吃饭的时候,沈卫国和沈太太先给外婆敬酒,双双跪下喊娘。外婆一把拉住说:“快别这样,快别这样。”双方都感动得热泪盈眶。沈卫国拉起沈燕,要沈燕喊外婆,沈燕甜甜地喊了声外婆。外婆高兴地拉着这一家三口坐下。外婆看着这其乐融融的一家,再看看一旁的白蓉,想起自己的儿女,不由地一声叹息。

细心的沈太太看见了,拉拉沈卫国的衣袖,对外婆说:“娘,昨天卫国去接您的时候。咱家沈燕和您孙女白蓉已结拜为姐妹了,她还喊了我一声娘呢!”

沈卫国一听妻子这话立即就明白了,接着说:“娘,这两小孩子都结拜了。咱夫妻也挺喜欢白蓉的,咱就收了她为义女吧?以后咱当亲生女儿一样养她,沈燕以后也有个伴。”

外婆一听却矛盾了。她想了想说:“这,恐怕不好。这孩子出生不吉,预言谁亲近她都有血光之灾。你如今已是名人了,这预言不管真假都对你名声不利。

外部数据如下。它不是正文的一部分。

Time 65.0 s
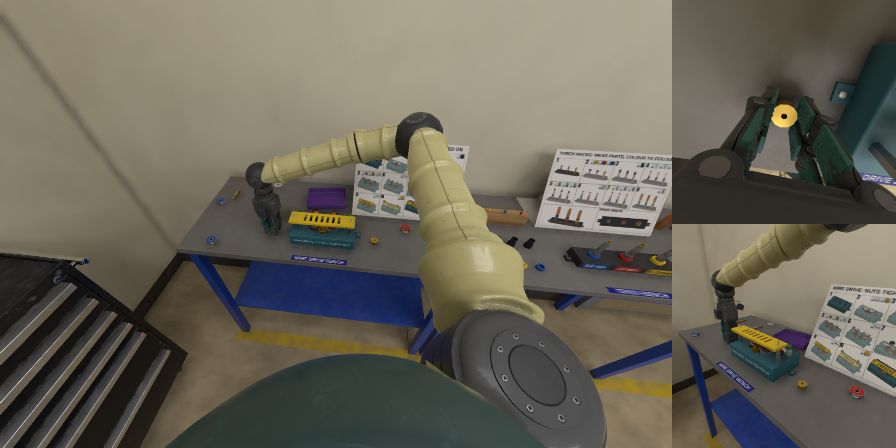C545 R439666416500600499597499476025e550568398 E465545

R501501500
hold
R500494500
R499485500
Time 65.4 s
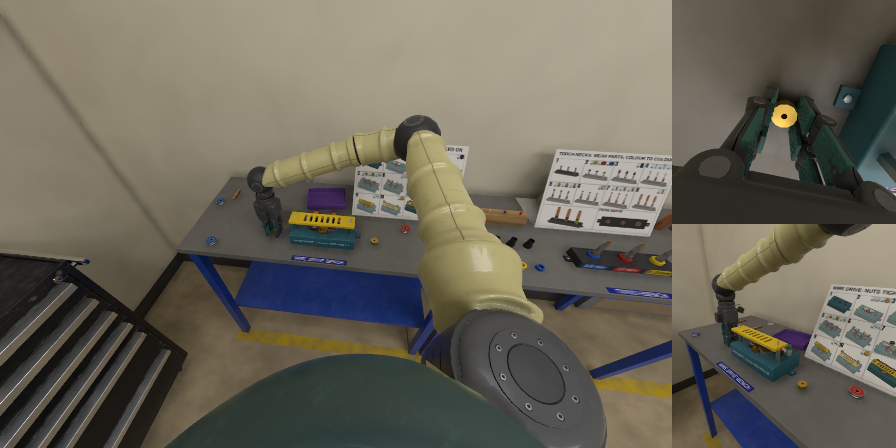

还是我这老婆子来带她吧!”

“娘,你怎么也相信这个呢?”沈卫国说“这穷乡里就是迷信,咱咋能信呢?”

沈太太也说:“再苦不能苦孩子啊!这孩子被这些谣言已害得无家可归了,咱不收留谁收留?您都年老了,应该享清福的时候了。哪还能*劳带孩子的事情?”

“是呀,娘。要不,干脆您也到俺家里来住。俺娘死得早,您就是咱亲娘了!”沈卫国高兴地说。

“好啊!好啊!”沈燕一旁高兴得直拍手。